На генеральной репетиции спонсоры спросили Агнона, как я и предполагал, чего это ради он пытается подсунуть им перекрашенное старьё. Он сказал, что ничего не взял за эту работу, — они удивились и напомнили, что заказывали всё самое лучшее. А в этой маске ни изящества, ни шарма; она слишком сурова. Со спонсорами спорить себе дороже, потому я не спросил у них, зачем нужен шарм Аполлону, приходящему возвещать судьбу словами, будто выбитыми в бронзе. Вместо того сказал им, что бог сам выбрал эту маску; совершенно определенно, через пифию; потому что она похожа на Аполлона Пифийского больше любой другой. Тут они примолкли.
Когда эти придурки ушли, Гиллис, куртизанка фиванская, — уже не первой молодости, но еще знаменитая чтением стихов, — подошла расцеловать нас всех. Она видела репетицию и пообещала, что успех будет грандиозный. Микон, механик, подошел спросить, как мне понравился кран: плавно ли работает. Он любил свое дело и переживал за актеров:
— Мне надо, чтобы артист чувствовал себя надежно, иначе он раскрыться не сможет, — сказал он. — Здесь, в Дельфах, мы со старым тросом не работаем никогда. Мое правило — на человека два подъема, на колесницу всего один. В прошлый раз ставили «Медею», так что у тебя будет новый.

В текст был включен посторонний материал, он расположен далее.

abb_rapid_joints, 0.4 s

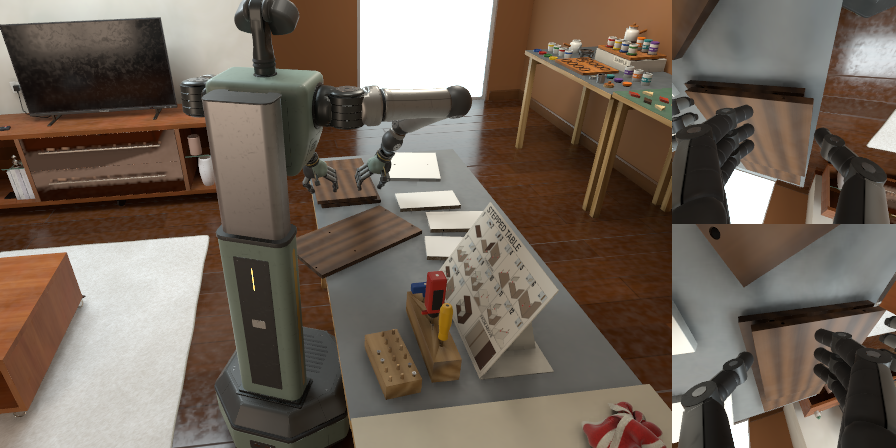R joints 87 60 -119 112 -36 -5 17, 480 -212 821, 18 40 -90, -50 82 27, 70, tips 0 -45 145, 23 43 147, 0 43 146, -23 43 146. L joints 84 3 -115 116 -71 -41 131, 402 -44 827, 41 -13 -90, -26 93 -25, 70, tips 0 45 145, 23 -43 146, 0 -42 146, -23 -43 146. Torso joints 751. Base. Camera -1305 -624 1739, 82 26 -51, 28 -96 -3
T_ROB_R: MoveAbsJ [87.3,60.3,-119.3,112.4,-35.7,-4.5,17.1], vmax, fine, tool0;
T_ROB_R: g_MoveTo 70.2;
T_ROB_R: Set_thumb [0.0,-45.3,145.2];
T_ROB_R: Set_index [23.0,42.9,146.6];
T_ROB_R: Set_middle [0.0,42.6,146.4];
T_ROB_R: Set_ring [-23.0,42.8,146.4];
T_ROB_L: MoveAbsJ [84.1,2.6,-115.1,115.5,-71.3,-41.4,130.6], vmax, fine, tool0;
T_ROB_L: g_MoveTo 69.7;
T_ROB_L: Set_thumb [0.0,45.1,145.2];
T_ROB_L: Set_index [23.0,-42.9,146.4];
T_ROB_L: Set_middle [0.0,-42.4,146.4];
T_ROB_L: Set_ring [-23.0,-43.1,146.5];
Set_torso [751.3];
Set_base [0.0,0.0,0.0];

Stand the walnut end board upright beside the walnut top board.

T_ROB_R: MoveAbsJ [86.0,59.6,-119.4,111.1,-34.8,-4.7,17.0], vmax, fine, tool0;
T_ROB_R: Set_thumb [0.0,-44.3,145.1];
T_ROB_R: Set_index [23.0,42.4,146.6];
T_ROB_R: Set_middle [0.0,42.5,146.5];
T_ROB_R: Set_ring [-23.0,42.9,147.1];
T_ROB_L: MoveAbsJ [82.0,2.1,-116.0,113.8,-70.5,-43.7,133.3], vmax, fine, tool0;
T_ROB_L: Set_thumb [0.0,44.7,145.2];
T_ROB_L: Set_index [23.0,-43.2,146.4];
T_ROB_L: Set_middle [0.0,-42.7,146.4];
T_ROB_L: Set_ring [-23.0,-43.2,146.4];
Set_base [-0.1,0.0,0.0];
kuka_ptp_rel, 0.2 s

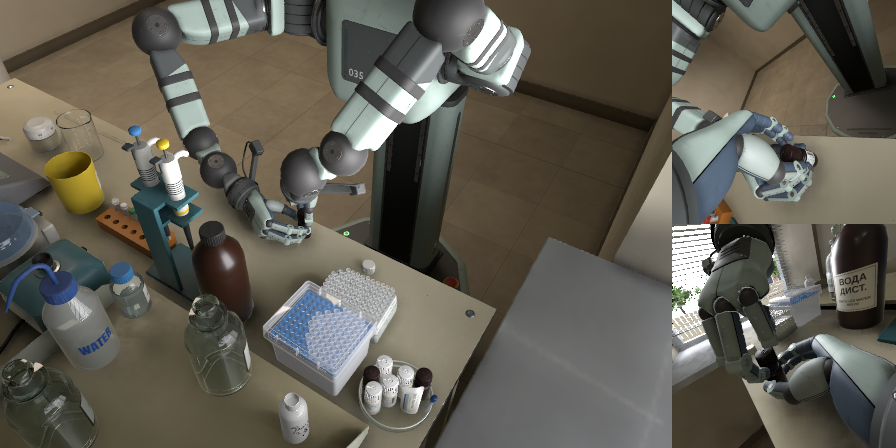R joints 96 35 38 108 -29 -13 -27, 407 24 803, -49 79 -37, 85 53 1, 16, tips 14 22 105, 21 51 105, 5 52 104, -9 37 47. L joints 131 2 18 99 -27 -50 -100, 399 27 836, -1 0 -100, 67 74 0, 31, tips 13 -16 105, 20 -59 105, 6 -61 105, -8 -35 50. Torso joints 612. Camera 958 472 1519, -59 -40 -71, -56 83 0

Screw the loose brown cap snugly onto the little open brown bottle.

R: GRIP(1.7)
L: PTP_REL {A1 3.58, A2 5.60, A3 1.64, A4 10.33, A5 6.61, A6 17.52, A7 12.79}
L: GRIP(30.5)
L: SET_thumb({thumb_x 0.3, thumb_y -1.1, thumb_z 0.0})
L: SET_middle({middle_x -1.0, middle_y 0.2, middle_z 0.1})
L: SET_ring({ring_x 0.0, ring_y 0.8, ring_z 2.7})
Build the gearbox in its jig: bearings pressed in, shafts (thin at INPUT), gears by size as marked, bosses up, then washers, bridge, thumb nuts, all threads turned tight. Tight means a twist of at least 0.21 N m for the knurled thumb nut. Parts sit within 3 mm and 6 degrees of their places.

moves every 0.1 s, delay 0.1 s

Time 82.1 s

Я заверил его, что и у родной матери на руках не чувствовал себя в большей безопасности; и он полез обратно в свою деревянную башню, с бутылкой масла и горшком густой смазки.
Вечером пошел дождь, и настроение у нас подмокло; но рассвет был такой яркий, пронзительный, почти ни ветерка… Когда мы появились в театре, на верхних скамьях уже толпа собралась; а слуги спонсоров суетились с коврами и подушками вокруг почетных мест. Через щели между досками скены всё это смотрелось настоящим событием. Я разделся, нацепил на себя свою летательную сбрую, надел поверх нее белую с золотом тунику Аполлона, а костюмер просунул подвесное кольцо в специальную прореху.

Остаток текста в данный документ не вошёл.